A: Because computer files sometimes get lost or corrupted. Because disk drives sometimes stop working. Because sometimes, whole computer systems are destroyed. Along with the buildings they are in.

Q: How do I back up my database?

A: If you're talking about SQL Anywhere, shut down the database server and copy the .DB file to another location. On another disk drive, on another computer, maybe even in another building.

Q: How do I restore my database?

A: Copy the backup .DB file back to its original location and start the SQL Anywhere database server.

Q: Why haven't you mentioned the relational model, SQL, ACID, online backup or database mirroring?

A: Because this is Database 101. Databases like SQL Anywhere have all that other stuff, but the first things first: ya gotta have a plan.

Q: What was that about online backup?

A: The dbbackup utility lets you back up a running database to a disk drive anywhere in the world. It can also do a "live backup" by continuously shipping transaction log records to that other disk drive.

Q: What is database mirroring?

A: It's really called "High Availability" where you have two complete database servers with two matching copies of the database in two different locations. When one server fails all the users are switched over to the other one, and all their data is safe.

But does anyone care?

It may be a moot point now, but Gnolia Systems (Ma.gnolia, get it?) had previously announced an ambitious project to redevelop the Ma.gnolia software. The Ma.gnolia 2 Charter is most interesting for what's missing, not what it contains.

For example, it mentions technical terms like Ruby on Rails, OPENID, OAUTH and a "new API method: user_find", but none of the following words appear anywhere in the 12 pages:
  • database
  • datastore
  • file
  • backup
  • recovery
  • restore
  • integrity
  • availability
  • strategy
  • infrastructure
These words do appear, but not in the context of basic data storage and protection:
  • available
  • data
  • safety
  • protect, protection
  • risk

Can you hear me now?

Yeah, sure, I'm piling on, kicking Ma.gnolia when it's down, but that's not the point.

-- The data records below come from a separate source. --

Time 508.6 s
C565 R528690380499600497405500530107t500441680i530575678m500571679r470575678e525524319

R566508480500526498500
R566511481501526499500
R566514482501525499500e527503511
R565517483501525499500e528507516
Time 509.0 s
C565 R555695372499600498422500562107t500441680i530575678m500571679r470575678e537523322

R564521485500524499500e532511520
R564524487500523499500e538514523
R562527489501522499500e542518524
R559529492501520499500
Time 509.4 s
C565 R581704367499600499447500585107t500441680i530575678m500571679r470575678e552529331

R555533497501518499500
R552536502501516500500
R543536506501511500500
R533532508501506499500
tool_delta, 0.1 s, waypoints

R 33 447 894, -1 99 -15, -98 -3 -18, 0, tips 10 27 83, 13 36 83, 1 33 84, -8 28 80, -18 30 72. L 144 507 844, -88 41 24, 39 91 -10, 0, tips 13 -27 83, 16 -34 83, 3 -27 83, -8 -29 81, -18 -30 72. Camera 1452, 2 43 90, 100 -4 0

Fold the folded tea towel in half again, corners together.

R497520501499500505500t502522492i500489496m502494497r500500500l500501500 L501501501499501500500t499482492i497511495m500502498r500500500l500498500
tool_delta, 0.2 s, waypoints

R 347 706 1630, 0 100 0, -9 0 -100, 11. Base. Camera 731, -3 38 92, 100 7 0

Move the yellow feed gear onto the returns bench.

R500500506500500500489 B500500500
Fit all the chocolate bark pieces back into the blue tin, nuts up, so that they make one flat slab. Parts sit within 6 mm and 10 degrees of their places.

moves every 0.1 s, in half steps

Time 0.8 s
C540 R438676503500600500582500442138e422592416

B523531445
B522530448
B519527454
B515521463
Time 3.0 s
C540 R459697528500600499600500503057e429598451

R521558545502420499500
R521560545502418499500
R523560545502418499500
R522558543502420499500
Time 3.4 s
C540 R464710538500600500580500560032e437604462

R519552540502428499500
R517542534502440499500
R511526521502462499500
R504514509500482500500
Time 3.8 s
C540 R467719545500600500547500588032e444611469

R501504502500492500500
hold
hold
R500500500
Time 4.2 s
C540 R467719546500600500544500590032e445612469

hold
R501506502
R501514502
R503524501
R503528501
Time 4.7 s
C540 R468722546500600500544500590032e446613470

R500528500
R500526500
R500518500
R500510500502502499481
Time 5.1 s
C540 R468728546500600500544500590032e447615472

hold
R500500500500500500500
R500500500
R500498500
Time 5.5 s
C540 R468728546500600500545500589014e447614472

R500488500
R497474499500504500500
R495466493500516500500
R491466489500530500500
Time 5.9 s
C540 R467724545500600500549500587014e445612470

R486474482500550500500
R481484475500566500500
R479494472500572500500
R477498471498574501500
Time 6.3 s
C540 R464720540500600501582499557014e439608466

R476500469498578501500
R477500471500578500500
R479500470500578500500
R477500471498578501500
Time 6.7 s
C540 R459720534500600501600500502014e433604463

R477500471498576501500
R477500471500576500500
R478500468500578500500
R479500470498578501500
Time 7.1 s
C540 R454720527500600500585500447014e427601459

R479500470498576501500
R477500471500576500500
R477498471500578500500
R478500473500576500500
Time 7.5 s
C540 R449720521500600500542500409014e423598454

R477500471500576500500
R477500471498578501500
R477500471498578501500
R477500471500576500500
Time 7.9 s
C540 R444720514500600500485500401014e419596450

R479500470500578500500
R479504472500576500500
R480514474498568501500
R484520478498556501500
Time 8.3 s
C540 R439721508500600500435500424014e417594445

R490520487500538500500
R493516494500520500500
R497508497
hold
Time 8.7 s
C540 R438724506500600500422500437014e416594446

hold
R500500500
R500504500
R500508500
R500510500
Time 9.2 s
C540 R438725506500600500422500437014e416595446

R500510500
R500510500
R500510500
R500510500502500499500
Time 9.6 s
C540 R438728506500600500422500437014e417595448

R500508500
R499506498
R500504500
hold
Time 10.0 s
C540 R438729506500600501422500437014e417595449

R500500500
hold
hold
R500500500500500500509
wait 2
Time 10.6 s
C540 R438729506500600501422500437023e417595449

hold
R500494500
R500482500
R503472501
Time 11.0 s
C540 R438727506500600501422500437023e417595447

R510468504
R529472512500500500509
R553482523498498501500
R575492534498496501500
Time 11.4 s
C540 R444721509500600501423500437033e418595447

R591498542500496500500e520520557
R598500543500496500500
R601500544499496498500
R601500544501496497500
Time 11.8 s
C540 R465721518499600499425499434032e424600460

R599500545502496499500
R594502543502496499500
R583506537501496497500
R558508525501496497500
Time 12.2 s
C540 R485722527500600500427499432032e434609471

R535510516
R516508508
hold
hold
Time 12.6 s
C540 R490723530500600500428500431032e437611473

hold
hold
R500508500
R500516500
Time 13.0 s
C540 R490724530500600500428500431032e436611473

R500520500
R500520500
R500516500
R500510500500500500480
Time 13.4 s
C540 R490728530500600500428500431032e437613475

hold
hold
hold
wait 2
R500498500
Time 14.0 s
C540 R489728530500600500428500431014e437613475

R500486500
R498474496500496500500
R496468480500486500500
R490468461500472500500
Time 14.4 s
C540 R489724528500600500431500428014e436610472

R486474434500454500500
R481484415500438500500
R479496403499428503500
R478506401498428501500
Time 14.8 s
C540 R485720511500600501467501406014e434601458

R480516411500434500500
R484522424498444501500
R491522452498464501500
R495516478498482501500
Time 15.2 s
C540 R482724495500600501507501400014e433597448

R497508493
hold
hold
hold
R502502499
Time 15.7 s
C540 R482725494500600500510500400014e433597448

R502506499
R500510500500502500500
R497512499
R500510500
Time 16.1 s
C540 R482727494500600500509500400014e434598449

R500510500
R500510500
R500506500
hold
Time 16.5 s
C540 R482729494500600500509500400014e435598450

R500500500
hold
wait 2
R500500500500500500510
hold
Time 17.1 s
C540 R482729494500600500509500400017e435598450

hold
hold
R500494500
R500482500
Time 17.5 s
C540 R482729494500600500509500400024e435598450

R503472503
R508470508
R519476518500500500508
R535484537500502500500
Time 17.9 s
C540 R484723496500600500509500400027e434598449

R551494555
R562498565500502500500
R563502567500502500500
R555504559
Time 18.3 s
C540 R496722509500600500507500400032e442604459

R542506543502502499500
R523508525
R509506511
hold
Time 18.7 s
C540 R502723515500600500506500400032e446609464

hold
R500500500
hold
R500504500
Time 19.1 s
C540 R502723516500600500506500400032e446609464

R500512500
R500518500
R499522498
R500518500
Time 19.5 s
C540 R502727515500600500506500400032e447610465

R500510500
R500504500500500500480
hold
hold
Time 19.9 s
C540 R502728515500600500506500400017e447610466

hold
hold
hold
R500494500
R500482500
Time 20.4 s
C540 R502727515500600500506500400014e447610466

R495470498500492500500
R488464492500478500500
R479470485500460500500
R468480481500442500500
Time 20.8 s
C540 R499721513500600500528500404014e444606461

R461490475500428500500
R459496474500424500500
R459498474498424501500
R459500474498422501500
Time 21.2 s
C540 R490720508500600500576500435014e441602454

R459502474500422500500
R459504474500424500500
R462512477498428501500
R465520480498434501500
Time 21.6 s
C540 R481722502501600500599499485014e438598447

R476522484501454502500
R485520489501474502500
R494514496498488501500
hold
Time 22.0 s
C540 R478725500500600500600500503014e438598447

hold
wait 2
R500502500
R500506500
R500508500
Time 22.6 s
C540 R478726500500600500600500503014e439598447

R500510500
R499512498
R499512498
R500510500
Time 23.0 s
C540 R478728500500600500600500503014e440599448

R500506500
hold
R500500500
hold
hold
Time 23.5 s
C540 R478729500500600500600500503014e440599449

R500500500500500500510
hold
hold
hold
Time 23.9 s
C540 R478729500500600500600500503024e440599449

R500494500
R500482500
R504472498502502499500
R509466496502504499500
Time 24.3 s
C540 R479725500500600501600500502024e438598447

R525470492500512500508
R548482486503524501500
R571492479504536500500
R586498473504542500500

The point is, WHO ELSE OUT THERE DOESN'T GET IT?

Larry Halff and his team are paying for their complete lack of foresight. They will never forget this past weekend for the rest of their lives. But Ma.gnolia doesn't matter, what matters is YOUR DATA.

Gosh, do ya think?

So I'm gonna pile on some more, with this excerpt from the "Why M2?" section of the Ma.gnolia 2 Charter:
"A major re-design is required to truly take advantage of lessons learned over 3 years. These issues range across identity, reputation, spam, privacy and contact management, cross-service presence, operational costs and the personal and organizational goals that customers bring to a social bookmarking service."
Gosh, do ya think it's time to add something to the "lessons learned"?

31 comments:

Anonymous said...

Interesting - only a few weeks ago from slashdot http://hardware.slashdot.org/article.pl?sid=09%2F01%2F02%2F1546214&from=rss

"Journalspace.com has fallen and can't get up. The post on their site describes how their entire database was overwritten through either some inconceivable OS or application bug, or more likely a malicious act. Regardless of how the data was lost, their undoing appears to have been that they treated drive mirroring as a backup and have now paid the ultimate price for not having point-in-time backups of the data that was their business."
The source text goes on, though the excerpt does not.